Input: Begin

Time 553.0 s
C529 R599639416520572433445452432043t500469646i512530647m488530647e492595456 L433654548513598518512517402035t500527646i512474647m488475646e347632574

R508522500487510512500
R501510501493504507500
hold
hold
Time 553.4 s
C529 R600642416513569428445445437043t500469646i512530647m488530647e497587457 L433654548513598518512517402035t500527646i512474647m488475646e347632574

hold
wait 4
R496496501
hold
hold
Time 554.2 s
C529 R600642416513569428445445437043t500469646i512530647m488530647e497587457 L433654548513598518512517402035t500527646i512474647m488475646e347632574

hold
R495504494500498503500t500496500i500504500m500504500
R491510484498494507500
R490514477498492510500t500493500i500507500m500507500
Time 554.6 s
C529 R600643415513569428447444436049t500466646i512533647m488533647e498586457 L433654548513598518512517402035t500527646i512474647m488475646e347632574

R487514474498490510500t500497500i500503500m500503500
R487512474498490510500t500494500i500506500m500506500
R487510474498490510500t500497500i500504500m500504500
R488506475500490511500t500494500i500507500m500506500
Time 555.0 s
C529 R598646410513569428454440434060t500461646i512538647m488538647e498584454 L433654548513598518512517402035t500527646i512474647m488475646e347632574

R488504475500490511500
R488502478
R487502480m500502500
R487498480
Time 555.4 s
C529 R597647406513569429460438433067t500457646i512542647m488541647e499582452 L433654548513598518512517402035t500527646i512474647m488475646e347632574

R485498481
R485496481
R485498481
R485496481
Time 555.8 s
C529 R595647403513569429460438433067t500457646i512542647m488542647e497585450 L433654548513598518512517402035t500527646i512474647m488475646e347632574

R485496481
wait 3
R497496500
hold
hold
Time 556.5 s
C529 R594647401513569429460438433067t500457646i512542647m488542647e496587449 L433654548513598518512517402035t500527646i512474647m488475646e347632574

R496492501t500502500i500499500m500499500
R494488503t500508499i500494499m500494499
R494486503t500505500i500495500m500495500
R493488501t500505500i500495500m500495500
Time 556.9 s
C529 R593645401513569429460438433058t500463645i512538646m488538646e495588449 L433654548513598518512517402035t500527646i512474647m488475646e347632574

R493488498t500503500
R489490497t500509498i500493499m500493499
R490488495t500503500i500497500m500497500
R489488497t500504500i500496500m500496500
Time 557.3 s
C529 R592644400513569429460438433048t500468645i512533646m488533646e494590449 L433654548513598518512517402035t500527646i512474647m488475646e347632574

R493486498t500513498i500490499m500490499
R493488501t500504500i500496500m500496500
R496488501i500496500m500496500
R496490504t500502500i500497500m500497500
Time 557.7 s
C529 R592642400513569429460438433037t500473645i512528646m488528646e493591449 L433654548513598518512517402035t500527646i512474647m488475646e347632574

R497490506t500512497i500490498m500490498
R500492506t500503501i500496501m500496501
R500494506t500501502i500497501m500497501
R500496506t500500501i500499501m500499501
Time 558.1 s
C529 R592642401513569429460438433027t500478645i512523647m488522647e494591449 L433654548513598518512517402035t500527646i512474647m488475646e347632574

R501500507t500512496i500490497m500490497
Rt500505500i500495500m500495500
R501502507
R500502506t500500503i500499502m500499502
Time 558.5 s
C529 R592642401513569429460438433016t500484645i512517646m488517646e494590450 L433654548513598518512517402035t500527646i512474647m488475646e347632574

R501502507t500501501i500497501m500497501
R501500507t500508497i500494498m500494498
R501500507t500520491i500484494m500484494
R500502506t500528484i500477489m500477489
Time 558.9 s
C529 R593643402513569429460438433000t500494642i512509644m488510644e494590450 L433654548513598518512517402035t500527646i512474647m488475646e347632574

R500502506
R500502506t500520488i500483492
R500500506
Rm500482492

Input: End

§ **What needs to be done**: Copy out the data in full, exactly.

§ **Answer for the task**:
Time 553.0 s
C529 R599639416520572433445452432043t500469646i512530647m488530647e492595456 L433654548513598518512517402035t500527646i512474647m488475646e347632574

R508522500487510512500
R501510501493504507500
hold
hold
Time 553.4 s
C529 R600642416513569428445445437043t500469646i512530647m488530647e497587457 L433654548513598518512517402035t500527646i512474647m488475646e347632574

hold
wait 4
R496496501
hold
hold
Time 554.2 s
C529 R600642416513569428445445437043t500469646i512530647m488530647e497587457 L433654548513598518512517402035t500527646i512474647m488475646e347632574

hold
R495504494500498503500t500496500i500504500m500504500
R491510484498494507500
R490514477498492510500t500493500i500507500m500507500
Time 554.6 s
C529 R600643415513569428447444436049t500466646i512533647m488533647e498586457 L433654548513598518512517402035t500527646i512474647m488475646e347632574

R487514474498490510500t500497500i500503500m500503500
R487512474498490510500t500494500i500506500m500506500
R487510474498490510500t500497500i500504500m500504500
R488506475500490511500t500494500i500507500m500506500
Time 555.0 s
C529 R598646410513569428454440434060t500461646i512538647m488538647e498584454 L433654548513598518512517402035t500527646i512474647m488475646e347632574

R488504475500490511500
R488502478
R487502480m500502500
R487498480
Time 555.4 s
C529 R597647406513569429460438433067t500457646i512542647m488541647e499582452 L433654548513598518512517402035t500527646i512474647m488475646e347632574

R485498481
R485496481
R485498481
R485496481
Time 555.8 s
C529 R595647403513569429460438433067t500457646i512542647m488542647e497585450 L433654548513598518512517402035t500527646i512474647m488475646e347632574

R485496481
wait 3
R497496500
hold
hold
Time 556.5 s
C529 R594647401513569429460438433067t500457646i512542647m488542647e496587449 L433654548513598518512517402035t500527646i512474647m488475646e347632574

R496492501t500502500i500499500m500499500
R494488503t500508499i500494499m500494499
R494486503t500505500i500495500m500495500
R493488501t500505500i500495500m500495500
Time 556.9 s
C529 R593645401513569429460438433058t500463645i512538646m488538646e495588449 L433654548513598518512517402035t500527646i512474647m488475646e347632574

R493488498t500503500
R489490497t500509498i500493499m500493499
R490488495t500503500i500497500m500497500
R489488497t500504500i500496500m500496500
Time 557.3 s
C529 R592644400513569429460438433048t500468645i512533646m488533646e494590449 L433654548513598518512517402035t500527646i512474647m488475646e347632574

R493486498t500513498i500490499m500490499
R493488501t500504500i500496500m500496500
R496488501i500496500m500496500
R496490504t500502500i500497500m500497500
Time 557.7 s
C529 R592642400513569429460438433037t500473645i512528646m488528646e493591449 L433654548513598518512517402035t500527646i512474647m488475646e347632574

R497490506t500512497i500490498m500490498
R500492506t500503501i500496501m500496501
R500494506t500501502i500497501m500497501
R500496506t500500501i500499501m500499501
Time 558.1 s
C529 R592642401513569429460438433027t500478645i512523647m488522647e494591449 L433654548513598518512517402035t500527646i512474647m488475646e347632574

R501500507t500512496i500490497m500490497
Rt500505500i500495500m500495500
R501502507
R500502506t500500503i500499502m500499502
Time 558.5 s
C529 R592642401513569429460438433016t500484645i512517646m488517646e494590450 L433654548513598518512517402035t500527646i512474647m488475646e347632574

R501502507t500501501i500497501m500497501
R501500507t500508497i500494498m500494498
R501500507t500520491i500484494m500484494
R500502506t500528484i500477489m500477489
Time 558.9 s
C529 R593643402513569429460438433000t500494642i512509644m488510644e494590450 L433654548513598518512517402035t500527646i512474647m488475646e347632574

R500502506
R500502506t500520488i500483492
R500500506
Rm500482492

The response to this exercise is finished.